In his journal Noa Noa he added:
"One day I had to go to Papeete. I had promised to come back that same evening. It was one in the morning when I got home. Having at that moment very little oil in the house . . . the lamp had gone out, and the room was in darkness when I went in. I felt afraid and, more still, mistrustful. I struck matches and saw on the bed motionless, naked, lying face down on the bed, her eyes immeasurably larger from fear, Tehura looked at me and seemed not to know me. I too was caught for several moments by a strange feeling of uncertainty. Tehura’s terror was contagious. I had the illusion that a phosphorescent light was streaming from her staring eyes. Never had I seen her so frighteningly beautiful. I was afraid to make any movement which might increase the child’s paroxysm of fright. How could I know what at that moment I might seem to her? Might she not with my frightened face take me for one of the demons and spectres, one of the Tupapaüs, with which the legends of her race people sleepless nights?

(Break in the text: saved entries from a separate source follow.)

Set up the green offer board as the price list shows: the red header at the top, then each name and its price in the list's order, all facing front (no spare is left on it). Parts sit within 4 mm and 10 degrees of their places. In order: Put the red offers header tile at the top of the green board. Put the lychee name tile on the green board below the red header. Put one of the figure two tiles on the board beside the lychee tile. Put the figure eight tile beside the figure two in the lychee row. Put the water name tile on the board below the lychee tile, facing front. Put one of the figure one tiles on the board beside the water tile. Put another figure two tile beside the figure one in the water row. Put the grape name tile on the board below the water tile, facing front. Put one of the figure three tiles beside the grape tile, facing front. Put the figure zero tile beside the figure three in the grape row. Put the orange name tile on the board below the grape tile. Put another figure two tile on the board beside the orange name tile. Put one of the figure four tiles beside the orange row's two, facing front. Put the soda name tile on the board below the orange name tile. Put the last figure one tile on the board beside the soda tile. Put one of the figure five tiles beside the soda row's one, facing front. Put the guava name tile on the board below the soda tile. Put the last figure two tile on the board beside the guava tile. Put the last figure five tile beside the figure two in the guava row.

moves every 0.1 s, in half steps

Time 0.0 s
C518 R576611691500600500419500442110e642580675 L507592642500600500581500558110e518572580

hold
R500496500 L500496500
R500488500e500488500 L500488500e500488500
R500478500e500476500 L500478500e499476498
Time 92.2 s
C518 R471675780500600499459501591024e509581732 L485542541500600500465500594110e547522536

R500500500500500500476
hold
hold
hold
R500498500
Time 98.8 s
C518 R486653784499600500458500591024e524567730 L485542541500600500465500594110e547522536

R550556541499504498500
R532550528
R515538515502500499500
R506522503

Did I really know who in truth she was herself? The intensity of fright had transformed her into a strange being, entirely different from anything I had known before."

I asked the group of 30 poets to choose one painting, drawing, carving or ceramic and write a poem about it, responding to the colours, and to incorporate one of the lines from Polynesian myths I had compiled. This could be used anywhere in the poem, and could be altered to suit. They were invited to make up their own myths if they wished, but had to make the poem contemporary and were to be ruthless in writing about something that mattered to them, to be free in their interpretation. 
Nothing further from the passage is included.